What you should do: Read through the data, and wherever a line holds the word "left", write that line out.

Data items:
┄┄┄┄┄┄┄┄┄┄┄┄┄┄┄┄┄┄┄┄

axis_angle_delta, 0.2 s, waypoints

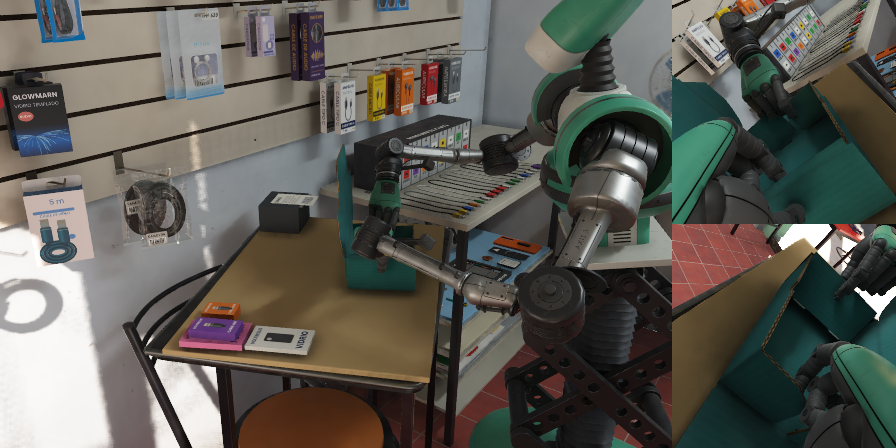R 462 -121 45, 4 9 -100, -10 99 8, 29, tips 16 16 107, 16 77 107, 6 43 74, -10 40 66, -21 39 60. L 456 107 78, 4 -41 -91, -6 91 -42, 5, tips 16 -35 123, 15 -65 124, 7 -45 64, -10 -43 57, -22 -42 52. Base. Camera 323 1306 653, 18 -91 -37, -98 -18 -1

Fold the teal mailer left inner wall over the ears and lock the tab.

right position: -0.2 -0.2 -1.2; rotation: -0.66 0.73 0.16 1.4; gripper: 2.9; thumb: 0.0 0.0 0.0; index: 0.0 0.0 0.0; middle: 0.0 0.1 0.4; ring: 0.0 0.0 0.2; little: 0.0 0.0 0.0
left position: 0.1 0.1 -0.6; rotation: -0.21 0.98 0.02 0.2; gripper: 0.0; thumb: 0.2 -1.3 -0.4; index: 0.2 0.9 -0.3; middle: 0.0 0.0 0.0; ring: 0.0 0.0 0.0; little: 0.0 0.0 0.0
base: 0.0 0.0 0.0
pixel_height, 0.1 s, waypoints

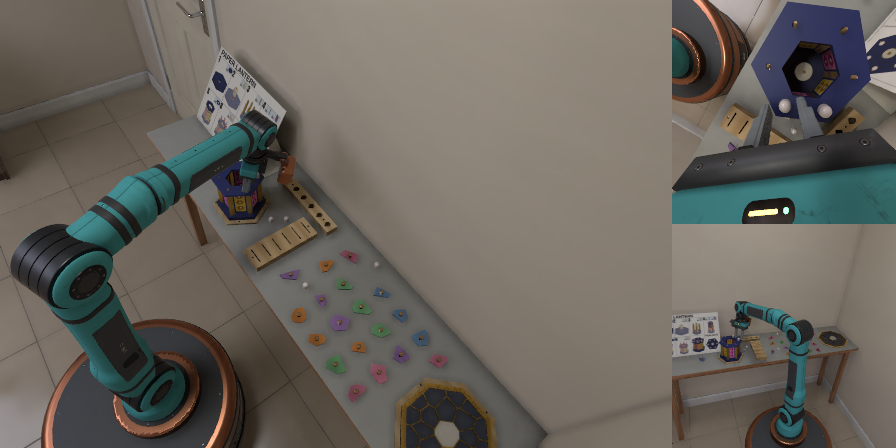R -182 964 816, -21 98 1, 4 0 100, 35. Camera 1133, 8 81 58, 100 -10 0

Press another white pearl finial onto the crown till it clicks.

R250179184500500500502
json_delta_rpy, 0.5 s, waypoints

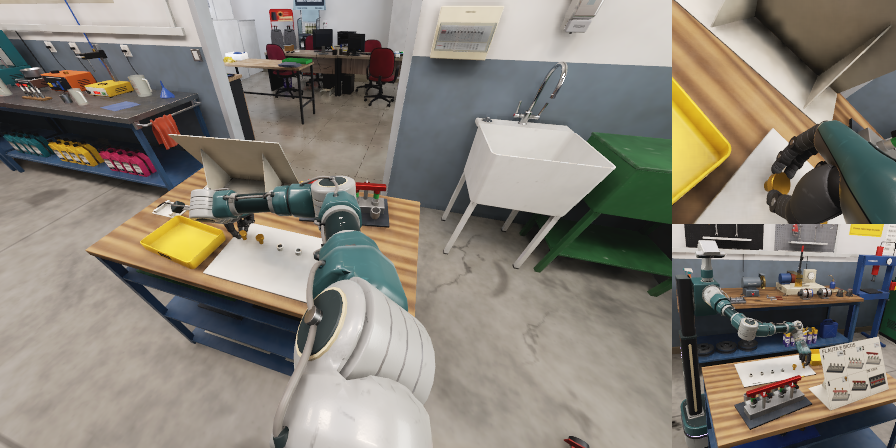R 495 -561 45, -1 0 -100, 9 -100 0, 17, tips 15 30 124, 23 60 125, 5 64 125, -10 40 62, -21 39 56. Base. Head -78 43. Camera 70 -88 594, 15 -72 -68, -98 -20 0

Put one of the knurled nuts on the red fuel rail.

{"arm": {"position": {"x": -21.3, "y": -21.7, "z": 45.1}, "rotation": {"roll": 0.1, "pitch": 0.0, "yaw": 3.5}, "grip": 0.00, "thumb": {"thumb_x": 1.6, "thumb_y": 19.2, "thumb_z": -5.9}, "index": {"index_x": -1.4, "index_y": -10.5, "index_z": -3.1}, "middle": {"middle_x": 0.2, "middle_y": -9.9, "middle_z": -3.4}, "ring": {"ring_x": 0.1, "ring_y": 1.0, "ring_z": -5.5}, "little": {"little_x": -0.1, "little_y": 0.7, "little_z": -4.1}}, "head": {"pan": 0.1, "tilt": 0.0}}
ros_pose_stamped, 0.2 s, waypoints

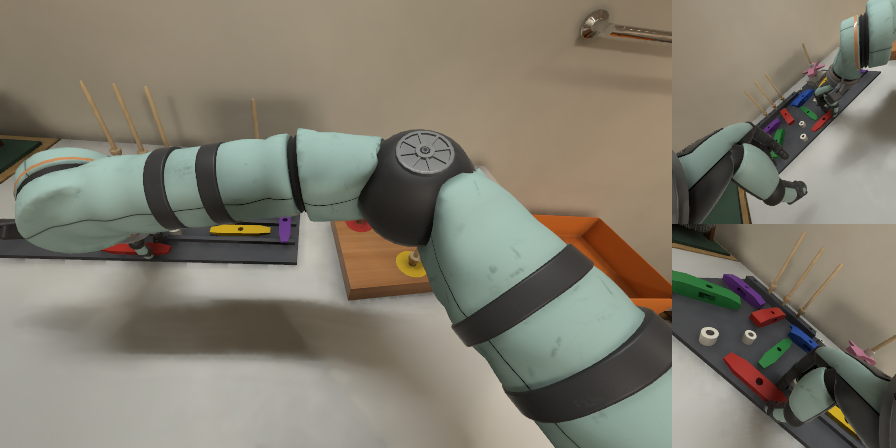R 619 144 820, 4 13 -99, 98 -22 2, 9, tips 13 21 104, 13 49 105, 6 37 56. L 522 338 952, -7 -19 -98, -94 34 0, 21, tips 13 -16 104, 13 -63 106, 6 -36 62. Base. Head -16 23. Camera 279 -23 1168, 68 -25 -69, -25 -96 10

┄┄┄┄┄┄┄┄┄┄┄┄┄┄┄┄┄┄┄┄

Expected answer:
Fold the teal mailer left inner wall over the ears and lock the tab.
left position: 0.1 0.1 -0.6; rotation: -0.21 0.98 0.02 0.2; gripper: 0.0; thumb: 0.2 -1.3 -0.4; index: 0.2 0.9 -0.3; middle: 0.0 0.0 0.0; ring: 0.0 0.0 0.0; little: 0.0 0.0 0.0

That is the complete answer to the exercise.